Video: Dicker Pitter bekommt seinen Klöppel wieder
Zahlreiche Schaulustige versammelten sich im westlichen Hauptschiff des Doms, um zu sehen, wie der 600 Kilogramm schwere und 3,20 Meter lange neue Klöppel an einem Stahlseil durch die Gewölbeöffnung in rund 40 Metern Höhe gezogen wurde. Das ist nur ein kurzes Stück auf einer langen Reise: Der Stahlklöppel wurde von der Edelstahl Rosswag GmbH in Baden-Württemberg geschmiedet, anschließend von Royal Eijsbouts in Asten (Niederlande) in seine Fassung montiert und kostenlos von der UTi Deutschland GmbH nach Köln transportiert.Rostige Patina
Rostfrei ist der neue Klöppel allerdings nicht: "Der Klöppel ist aus Stahl, aber nicht aus Edelstahl", erklärte Dombaumeisterin Prof. Dr. Barbara Schock-Werner. Der neue Klöppel solle ruhig eine rostige Patina erhalten, damit er besser zur Glocke passt. "Wenn genug Flugrost drauf ist, wird er dann versiegelt", so die Dombaumeisterin. Diese Versiegelung ist auch dringend nötig: "Der Glockenstuhl kann ganz schön feucht werden – bei schnellen Wetterwechseln tropft da das Kondenswasser von den Wänden."

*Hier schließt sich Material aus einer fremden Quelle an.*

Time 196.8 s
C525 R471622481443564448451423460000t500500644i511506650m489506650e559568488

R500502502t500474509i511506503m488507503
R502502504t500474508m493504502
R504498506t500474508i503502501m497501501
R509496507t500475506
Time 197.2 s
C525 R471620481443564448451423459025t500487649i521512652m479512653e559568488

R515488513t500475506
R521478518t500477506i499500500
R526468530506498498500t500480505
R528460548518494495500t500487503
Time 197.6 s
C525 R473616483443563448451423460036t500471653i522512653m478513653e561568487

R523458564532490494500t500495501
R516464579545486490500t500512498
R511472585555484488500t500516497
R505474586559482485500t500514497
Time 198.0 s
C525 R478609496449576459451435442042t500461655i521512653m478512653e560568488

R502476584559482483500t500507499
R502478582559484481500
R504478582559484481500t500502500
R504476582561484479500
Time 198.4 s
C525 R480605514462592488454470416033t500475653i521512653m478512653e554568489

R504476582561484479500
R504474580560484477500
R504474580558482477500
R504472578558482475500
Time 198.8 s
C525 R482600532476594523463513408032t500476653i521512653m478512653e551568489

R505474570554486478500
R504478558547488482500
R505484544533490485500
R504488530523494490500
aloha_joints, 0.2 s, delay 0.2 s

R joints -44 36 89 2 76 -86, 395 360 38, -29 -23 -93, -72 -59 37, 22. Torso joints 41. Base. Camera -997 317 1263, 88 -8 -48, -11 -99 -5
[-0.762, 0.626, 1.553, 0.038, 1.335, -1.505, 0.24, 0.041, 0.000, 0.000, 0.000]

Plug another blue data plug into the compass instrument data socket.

Neben dem neuen Klöppel erhält die Glocke auch einen neuen Glockenantrieb von der Herforder Elektromotorenwerke GmbH. Die Kölner können sich freuen: Während der Montage und Justierung zwischen dem 2. und 7. Dezember wird die Glocke immer wieder angeschlagen, um Befestigung und Ton zu überprüfen.
3.000 Jahre Garantie
Seit seiner Weihung Ende 1924 leistete der Decke Pitter 86 Jahre gute Dienste, läutete zuverlässig zu hohen kirchlichen Feiertagen und bei besonderen Ereignissen. Er zählt jedoch nicht zum Standardgeläut des Kölner Doms, sondern ist eben diesen Sondereinsätzen vorbehalten. Am Dreikönigstag 2011, kurz vor dem Hochamt, löste sich der alte, rund 800 Kilogramm schwere Klöppel aus seiner Verankerung und schlug im Glockenstuhl auf. Wie Untersuchungen der Fachhochschule Kempten offenbarten, war der ursprüungliche Klöppel zu groß und schwer konstruiert. Der neue soll jetzt länger halten: Er wird mit einer Garantie von 3.000 Jahren geliefert. (cr)
(Erstellt am 2. Dezember 2011 - 12:31 Uhr; aktualisiert 2. Dezember 2011 - 16:20 Uhr)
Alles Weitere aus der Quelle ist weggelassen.